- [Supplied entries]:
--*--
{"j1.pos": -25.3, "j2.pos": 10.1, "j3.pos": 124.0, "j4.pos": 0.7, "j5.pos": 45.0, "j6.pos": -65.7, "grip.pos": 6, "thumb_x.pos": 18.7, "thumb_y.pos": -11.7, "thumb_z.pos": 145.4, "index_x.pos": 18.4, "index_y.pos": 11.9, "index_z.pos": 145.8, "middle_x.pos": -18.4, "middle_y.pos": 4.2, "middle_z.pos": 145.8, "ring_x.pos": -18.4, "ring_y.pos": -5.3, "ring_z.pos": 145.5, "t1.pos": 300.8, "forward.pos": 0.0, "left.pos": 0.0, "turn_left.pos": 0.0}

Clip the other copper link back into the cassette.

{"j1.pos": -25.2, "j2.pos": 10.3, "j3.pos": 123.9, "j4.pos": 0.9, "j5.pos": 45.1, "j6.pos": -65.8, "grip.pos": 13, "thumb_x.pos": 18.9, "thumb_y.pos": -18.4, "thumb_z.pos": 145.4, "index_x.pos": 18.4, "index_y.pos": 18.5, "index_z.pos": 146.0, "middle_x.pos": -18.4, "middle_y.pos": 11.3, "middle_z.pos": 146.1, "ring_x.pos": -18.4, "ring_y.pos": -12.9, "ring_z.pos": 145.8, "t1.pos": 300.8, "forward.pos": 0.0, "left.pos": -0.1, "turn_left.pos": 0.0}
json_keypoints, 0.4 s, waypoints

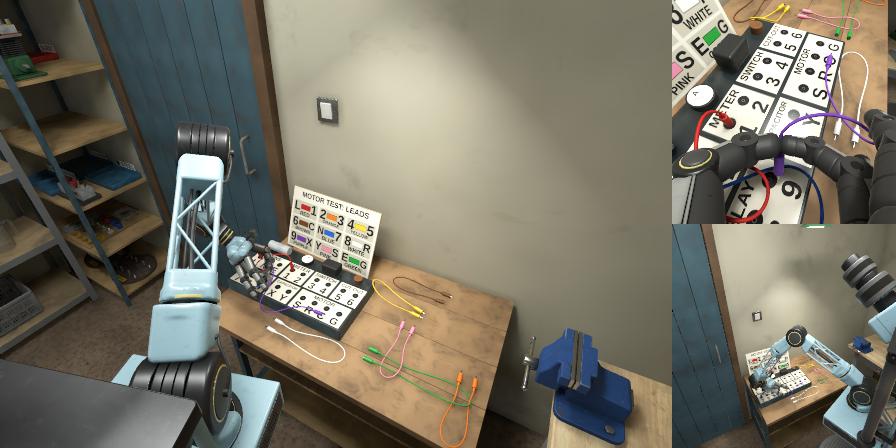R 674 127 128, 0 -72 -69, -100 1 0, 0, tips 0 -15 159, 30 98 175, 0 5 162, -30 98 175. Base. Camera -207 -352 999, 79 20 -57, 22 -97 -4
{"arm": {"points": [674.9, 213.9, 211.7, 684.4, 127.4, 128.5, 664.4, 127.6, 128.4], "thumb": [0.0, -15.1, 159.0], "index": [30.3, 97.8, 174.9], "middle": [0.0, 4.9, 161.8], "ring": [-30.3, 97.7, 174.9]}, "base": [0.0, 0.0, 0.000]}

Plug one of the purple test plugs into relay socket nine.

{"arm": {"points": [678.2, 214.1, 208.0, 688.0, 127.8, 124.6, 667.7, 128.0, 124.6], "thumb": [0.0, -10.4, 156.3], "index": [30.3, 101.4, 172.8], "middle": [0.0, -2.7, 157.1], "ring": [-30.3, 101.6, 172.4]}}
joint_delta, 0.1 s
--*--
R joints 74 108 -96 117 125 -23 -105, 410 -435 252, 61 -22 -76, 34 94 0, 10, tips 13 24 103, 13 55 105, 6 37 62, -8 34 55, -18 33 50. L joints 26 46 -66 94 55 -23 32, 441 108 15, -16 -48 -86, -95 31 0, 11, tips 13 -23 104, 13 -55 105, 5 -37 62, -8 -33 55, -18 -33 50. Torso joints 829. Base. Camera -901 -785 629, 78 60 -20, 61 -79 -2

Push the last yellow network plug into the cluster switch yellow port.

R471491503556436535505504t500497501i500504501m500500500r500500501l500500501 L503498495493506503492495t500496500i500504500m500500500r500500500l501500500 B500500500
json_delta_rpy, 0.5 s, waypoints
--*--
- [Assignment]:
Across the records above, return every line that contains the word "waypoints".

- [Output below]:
json_keypoints, 0.4 s, waypoints
json_delta_rpy, 0.5 s, waypoints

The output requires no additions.